ICC Note: Steps are being taken by Christian leaders to work towards an end to a conflict that has been waging for nearly 40 years in the Philippines. They say the divine between the wealthy elite and the laborers without land needs to be narrowed to avoid further bloodshed. Another area of concern is the rising violence from Muslim militants in the southern part of the country.


1/22/2008 Philippines (Reuters) Philippine Christian leaders called on the government and communist rebels on Tuesday to revive peace talks to end a near 40-year conflict and said they would take active steps in local communities to help forge a truce.
Roman Catholic and various Protestant bishops told a news conference the government needed to implement genuine land reform to close a widening income gap between a small elite with large estates and millions of landless labourers.
“We would really like to make sure that no more blood should be shed on both sides because we’re really all brothers and sisters,” said Antonio Ledesma, Roman Catholic archbishop of Cagayan de Oro City on the southern island of Mindanao.

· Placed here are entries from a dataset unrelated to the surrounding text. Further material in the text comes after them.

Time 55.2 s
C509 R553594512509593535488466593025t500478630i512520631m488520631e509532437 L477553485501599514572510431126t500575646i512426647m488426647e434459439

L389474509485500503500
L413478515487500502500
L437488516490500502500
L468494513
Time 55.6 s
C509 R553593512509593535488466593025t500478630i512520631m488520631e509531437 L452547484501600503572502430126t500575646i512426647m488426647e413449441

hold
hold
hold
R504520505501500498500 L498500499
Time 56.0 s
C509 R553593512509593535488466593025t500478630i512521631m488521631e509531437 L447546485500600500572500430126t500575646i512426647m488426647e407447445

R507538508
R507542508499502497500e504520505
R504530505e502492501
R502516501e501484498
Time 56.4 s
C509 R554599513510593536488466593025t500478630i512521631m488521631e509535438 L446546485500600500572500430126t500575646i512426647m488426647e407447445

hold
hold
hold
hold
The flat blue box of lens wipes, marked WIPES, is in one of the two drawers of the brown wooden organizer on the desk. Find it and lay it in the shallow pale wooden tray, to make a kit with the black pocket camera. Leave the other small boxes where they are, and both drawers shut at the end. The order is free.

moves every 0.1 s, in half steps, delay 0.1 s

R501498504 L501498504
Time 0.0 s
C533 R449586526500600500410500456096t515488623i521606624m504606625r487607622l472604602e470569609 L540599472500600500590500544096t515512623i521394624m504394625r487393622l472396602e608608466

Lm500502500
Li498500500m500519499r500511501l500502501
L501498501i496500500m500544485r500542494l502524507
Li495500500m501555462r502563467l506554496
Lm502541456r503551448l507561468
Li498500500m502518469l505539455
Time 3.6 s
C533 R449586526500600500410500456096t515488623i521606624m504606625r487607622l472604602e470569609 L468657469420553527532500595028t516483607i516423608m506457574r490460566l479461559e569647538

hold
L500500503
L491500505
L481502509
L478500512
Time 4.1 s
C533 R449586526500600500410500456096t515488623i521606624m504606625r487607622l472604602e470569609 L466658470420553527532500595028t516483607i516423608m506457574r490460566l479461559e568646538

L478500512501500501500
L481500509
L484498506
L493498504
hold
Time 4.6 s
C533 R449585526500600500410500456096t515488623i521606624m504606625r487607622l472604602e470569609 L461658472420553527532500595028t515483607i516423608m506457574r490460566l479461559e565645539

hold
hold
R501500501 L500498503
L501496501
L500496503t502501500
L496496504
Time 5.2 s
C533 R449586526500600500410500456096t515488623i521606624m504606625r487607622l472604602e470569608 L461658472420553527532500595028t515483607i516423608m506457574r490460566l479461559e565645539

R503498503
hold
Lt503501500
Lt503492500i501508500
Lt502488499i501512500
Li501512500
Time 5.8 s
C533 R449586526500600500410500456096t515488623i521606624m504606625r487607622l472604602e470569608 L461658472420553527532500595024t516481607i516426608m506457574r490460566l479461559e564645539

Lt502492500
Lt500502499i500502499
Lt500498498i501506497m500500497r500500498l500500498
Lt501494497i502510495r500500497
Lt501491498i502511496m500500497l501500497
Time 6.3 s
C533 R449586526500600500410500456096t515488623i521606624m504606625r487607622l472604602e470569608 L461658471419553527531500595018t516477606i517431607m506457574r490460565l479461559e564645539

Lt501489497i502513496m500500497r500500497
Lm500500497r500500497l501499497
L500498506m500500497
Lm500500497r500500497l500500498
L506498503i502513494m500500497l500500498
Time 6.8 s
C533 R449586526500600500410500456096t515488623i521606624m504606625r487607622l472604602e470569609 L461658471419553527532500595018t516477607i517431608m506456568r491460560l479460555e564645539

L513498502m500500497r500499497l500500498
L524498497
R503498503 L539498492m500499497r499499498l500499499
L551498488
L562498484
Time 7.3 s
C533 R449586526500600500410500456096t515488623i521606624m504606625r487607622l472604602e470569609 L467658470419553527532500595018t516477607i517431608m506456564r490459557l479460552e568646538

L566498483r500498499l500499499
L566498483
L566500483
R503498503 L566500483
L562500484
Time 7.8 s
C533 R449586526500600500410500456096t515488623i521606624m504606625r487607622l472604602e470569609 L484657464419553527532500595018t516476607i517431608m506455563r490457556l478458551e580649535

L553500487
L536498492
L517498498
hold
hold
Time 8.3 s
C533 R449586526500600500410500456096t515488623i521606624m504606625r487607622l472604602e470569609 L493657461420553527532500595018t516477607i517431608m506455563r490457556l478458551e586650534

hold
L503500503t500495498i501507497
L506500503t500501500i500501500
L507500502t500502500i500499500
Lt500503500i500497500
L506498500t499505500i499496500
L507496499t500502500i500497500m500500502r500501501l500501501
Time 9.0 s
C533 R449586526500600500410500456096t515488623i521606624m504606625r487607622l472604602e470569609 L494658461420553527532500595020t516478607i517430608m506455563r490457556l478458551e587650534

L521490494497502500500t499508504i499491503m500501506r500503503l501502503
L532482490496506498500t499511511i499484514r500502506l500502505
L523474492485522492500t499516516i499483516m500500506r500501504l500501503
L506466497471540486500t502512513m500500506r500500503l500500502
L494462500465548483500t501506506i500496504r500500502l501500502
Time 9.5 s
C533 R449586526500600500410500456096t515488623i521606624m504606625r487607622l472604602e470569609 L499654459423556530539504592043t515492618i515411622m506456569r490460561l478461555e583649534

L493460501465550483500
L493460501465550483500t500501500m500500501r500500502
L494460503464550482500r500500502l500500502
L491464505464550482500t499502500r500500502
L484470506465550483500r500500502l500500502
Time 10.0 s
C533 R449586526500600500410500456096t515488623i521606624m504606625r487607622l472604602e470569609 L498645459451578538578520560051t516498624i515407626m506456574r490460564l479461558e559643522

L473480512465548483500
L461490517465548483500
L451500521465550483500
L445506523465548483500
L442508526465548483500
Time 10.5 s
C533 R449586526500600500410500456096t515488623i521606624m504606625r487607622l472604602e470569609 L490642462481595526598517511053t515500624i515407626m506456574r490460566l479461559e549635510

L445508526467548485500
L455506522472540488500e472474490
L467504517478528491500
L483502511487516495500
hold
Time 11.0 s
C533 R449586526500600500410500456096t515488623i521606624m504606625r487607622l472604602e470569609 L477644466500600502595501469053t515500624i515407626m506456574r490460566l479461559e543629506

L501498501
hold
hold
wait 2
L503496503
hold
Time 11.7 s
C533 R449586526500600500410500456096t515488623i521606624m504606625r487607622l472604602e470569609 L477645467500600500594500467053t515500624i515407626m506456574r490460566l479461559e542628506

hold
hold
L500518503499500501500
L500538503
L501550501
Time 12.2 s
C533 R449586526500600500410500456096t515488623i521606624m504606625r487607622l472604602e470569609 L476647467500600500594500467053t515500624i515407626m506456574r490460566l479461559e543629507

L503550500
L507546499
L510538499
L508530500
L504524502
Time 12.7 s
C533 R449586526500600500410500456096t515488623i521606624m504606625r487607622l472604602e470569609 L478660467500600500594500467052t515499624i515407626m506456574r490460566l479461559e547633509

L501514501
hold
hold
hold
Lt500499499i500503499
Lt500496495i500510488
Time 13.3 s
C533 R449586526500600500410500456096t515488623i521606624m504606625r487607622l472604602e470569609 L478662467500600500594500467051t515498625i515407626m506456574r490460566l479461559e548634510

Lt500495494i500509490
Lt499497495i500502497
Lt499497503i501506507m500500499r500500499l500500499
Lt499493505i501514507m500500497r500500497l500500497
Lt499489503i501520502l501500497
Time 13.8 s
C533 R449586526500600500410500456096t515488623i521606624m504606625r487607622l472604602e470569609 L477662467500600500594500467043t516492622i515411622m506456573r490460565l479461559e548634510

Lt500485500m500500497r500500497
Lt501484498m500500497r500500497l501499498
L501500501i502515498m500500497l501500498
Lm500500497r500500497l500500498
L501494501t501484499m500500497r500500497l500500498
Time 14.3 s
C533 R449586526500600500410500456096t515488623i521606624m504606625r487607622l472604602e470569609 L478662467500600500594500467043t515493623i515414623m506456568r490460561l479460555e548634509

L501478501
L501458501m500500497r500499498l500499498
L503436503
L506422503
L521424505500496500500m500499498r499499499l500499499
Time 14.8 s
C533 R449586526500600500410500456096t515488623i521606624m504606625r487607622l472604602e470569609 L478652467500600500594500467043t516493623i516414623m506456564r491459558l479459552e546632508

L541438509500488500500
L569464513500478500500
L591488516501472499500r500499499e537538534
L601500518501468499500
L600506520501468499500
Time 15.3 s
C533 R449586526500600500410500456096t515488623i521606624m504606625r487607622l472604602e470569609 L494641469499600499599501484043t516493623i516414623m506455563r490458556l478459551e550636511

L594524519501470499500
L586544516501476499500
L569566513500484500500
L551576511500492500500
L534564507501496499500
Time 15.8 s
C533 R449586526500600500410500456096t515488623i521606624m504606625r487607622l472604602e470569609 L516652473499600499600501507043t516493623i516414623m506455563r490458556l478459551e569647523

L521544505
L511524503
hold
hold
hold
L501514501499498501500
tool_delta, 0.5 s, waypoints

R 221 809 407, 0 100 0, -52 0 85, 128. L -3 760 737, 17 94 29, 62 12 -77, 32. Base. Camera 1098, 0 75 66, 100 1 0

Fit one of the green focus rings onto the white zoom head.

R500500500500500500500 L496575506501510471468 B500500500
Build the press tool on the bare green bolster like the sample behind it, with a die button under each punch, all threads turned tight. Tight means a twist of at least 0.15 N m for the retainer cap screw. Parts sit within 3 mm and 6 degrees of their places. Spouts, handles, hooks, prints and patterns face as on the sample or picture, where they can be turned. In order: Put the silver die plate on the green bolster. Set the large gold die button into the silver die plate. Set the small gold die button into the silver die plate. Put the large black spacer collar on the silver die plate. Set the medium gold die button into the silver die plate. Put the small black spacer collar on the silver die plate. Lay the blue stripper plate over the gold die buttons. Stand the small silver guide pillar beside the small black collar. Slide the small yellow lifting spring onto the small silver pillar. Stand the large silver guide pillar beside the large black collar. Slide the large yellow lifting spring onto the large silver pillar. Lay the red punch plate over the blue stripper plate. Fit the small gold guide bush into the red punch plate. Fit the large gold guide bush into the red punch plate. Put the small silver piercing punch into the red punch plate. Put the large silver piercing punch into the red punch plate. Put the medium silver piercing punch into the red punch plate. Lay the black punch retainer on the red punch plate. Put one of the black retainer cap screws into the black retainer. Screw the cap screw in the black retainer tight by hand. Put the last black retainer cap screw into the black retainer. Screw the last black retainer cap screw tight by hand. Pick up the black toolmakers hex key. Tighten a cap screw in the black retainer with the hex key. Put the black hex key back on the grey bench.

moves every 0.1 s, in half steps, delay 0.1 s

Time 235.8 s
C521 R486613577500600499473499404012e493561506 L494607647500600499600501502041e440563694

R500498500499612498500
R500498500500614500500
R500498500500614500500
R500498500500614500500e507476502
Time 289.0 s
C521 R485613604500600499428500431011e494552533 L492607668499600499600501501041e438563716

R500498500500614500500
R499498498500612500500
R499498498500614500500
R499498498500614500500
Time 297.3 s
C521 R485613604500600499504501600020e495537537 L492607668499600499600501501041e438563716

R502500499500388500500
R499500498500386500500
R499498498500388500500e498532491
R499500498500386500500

Active in 69 of 81 Philippine provinces, the communist New People’s Army (NPA) rebels have been waging a protracted guerrilla war that has killed more than 40,000 people and stunted economic growth.
The rebels rely on the support of rural communities, which also supply them with young recruits.

The Philippines is also battling Muslim militants in the south of the country and trying to agree a peace deal with Muslim insurgents, who want some measure of independence from the Catholic central government.